Invest in California kids, vote yes on Proposition 4

For the past 30 years, I have advocated to make our region, state, and country a better place for children. I do it for my daughters, and I do it because ensuring all our children are healthy is vital to our state’s well-being.

In my time as an elected official, I consistently pushed for excellence in education, and today, as president of Children Now, I work to connect the dots on critical issues for children — from access to early education to healing childhood trauma. There are many variables that go into raising kids so they can be the best version of themselves, but health is the foundation.

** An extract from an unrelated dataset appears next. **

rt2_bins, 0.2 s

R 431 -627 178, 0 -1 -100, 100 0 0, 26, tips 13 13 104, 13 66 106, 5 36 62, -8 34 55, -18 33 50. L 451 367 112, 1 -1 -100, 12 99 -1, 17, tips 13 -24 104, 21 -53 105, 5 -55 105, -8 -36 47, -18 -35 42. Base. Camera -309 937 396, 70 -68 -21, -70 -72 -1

This November, Proposition 4, the Children’s Hospital Bond, will be on the ballot, and I urge Californians to vote yes. California’s 13 children’s hospitals treat over 2 million young people each year, no matter their family income. The services these hospitals provide are life-saving and life-changing. There is no substitute for good health, which is why we as voters must make the investment to ensure that our state’s children’s hospitals have the resources required to keep up with advances in pediatric medical technology, and to meet the growing demands for care.

The Bay Area is home to three top-ranked children’s hospitals — UCSF Benioff Children’s Hospitals in San Francisco and Oakland, and Lucile Packard Children’s Hospital Stanford. All three hospitals are consistently ranked among the best in the nation for pediatric care by US News & World Report. In the most recent rankings, each hospital scored well in all 10 pediatric specialties.

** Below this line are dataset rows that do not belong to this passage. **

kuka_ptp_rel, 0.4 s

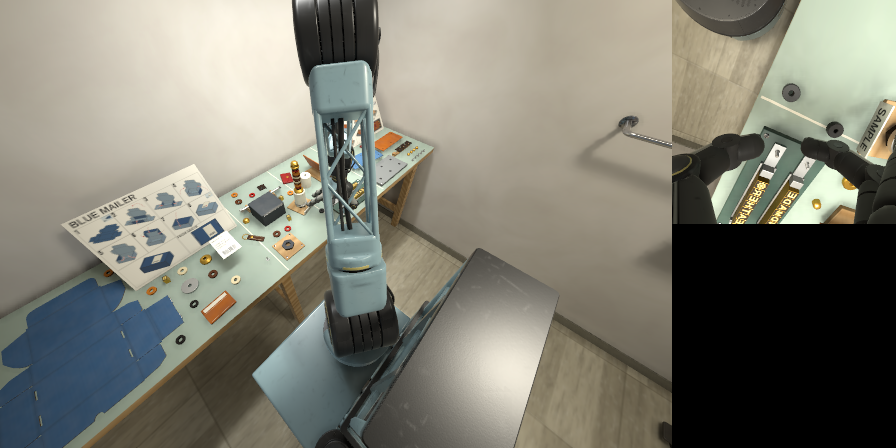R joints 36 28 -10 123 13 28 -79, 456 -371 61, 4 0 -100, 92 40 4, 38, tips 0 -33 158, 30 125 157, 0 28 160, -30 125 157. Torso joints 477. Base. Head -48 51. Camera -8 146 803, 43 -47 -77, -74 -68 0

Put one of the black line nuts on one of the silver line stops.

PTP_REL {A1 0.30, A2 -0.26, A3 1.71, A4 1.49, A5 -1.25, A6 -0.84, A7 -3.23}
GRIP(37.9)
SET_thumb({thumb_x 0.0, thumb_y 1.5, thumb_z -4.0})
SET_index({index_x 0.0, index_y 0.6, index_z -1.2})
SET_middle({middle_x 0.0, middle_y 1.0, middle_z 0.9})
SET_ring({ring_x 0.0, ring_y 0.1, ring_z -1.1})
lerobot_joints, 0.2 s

The capabilities of our three area children’s hospitals and the ten additional children’s hospitals in the state are the product of a continued commitment to providing the most effective, cutting-edge treatment tailored for young people. Those investments have real impacts for families in our state.

Prop 4 funds will allow Packard Children’s Hospital, UCSF Benioff in San Francisco, and Children’s Hospital Oakland to add more beds to treat more patients, and to modernize old facilities. Specifically, both Packard Children’s Hospital and Children’s Hospital Oakland intend to upgrade their neonatal intensive care units, Children’s Hospital Oakland will be able to make seismic upgrades to parts of the hospital that are a century old, and UCSF Benioff Children’s in San Francisco will expand outpatient clinics and add inpatient beds to meet growing demand.

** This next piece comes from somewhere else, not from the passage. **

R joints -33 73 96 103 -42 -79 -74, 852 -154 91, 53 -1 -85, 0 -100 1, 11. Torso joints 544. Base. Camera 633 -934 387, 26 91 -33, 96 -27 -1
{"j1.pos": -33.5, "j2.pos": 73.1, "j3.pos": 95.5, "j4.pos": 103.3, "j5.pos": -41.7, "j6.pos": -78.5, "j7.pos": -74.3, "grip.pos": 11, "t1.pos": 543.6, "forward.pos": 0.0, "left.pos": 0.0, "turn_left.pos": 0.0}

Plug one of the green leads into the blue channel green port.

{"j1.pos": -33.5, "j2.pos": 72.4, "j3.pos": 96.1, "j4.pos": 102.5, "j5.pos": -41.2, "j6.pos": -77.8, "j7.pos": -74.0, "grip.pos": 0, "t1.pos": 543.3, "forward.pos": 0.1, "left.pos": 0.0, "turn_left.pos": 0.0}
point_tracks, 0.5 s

As medical technology improves and pediatric care becomes more specialized, children from across the state are being referred to California children’s hospitals like Packard Children’s Hospital and Children’s Hospital Oakland. In addition to the rise in referrals, two-thirds of patients at California children’s hospitals are covered by Medi-Cal, which doesn’t pay for infrastructure updates. Every year, California children’s hospitals spend between $30 and $50 million on necessary infrastructure projects; Prop 4 funding will fill the gap so the hospitals can continue to focus on what matters most — healing young people who come through their doors.

California children’s hospitals perform a vast majority of the pediatric surgeries and life-saving treatments in our state. The care they provide is the backbone of our state’s pediatric health care infrastructure, and as voters, it is wise for us to shore up that infrastructure for the next decade.

There is no substitute for good health, especially not when it comes to the health of our children. Almost a quarter of the people in our state are under age 18, and they require care tailored for their needs. Fortunately, children’s hospitals in the Bay Area and throughout the state are ahead of the curve in providing the specialized, world-class care young people deserve. It is imperative that we vote Yes on Prop 4 in November so that our state can continue to provide quality pediatric care to every child who needs it.

Ted Lempert is President of the national research and advocacy organization, Children Now, and a lecturer in Political Science at UC Berkeley. Lempert was the founding CEO and co-founder of the California education reform organization, EdVoice. Lempert represented San Mateo and Santa Clara Counties in the California State Assembly from 1996-2000, and from 1988-1992. He also served on the San Mateo County Board of Supervisors, where he was President of the Board in 1995.